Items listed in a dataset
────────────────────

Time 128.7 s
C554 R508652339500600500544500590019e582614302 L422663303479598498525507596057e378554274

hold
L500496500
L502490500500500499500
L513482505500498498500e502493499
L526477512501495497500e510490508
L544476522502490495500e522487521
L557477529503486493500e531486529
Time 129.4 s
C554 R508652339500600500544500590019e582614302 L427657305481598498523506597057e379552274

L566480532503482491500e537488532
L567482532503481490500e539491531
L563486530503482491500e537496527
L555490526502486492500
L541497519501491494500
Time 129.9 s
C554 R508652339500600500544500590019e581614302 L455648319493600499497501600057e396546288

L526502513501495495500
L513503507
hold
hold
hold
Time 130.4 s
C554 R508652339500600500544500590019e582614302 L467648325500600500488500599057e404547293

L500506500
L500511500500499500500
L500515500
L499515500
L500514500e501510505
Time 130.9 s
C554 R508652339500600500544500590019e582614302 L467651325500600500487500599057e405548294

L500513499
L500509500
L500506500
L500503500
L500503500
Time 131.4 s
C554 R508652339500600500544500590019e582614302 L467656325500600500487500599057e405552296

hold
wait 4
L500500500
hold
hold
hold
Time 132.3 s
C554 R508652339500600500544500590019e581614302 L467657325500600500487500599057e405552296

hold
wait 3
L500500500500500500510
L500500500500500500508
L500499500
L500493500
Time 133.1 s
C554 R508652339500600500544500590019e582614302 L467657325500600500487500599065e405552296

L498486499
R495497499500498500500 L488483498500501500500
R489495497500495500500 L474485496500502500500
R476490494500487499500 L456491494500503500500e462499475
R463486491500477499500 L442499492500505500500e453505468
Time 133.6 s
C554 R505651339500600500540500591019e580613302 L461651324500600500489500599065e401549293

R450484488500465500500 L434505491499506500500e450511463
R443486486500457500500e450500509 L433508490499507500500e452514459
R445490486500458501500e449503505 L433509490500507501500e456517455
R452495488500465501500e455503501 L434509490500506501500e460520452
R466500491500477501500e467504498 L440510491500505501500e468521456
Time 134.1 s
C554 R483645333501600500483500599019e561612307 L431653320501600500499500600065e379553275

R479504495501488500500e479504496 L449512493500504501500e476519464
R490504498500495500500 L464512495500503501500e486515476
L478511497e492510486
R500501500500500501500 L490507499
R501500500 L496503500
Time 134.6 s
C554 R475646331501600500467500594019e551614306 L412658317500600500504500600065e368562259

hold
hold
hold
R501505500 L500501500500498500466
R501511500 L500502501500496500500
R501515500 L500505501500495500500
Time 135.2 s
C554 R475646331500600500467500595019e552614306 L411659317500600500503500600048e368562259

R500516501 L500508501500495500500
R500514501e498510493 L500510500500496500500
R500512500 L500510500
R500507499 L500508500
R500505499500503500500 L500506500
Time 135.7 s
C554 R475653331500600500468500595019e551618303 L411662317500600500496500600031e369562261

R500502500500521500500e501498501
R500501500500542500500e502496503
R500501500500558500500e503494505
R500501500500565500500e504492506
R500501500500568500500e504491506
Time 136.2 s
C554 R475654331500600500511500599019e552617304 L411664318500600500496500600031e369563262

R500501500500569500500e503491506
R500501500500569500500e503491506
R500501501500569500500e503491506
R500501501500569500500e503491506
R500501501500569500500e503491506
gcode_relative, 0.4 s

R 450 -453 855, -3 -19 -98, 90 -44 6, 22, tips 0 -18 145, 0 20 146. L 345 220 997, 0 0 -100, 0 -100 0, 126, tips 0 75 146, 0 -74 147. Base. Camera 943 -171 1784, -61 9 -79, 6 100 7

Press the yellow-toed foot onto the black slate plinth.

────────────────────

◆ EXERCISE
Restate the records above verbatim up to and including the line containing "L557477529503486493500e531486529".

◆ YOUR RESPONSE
Time 128.7 s
C554 R508652339500600500544500590019e582614302 L422663303479598498525507596057e378554274

hold
L500496500
L502490500500500499500
L513482505500498498500e502493499
L526477512501495497500e510490508
L544476522502490495500e522487521
L557477529503486493500e531486529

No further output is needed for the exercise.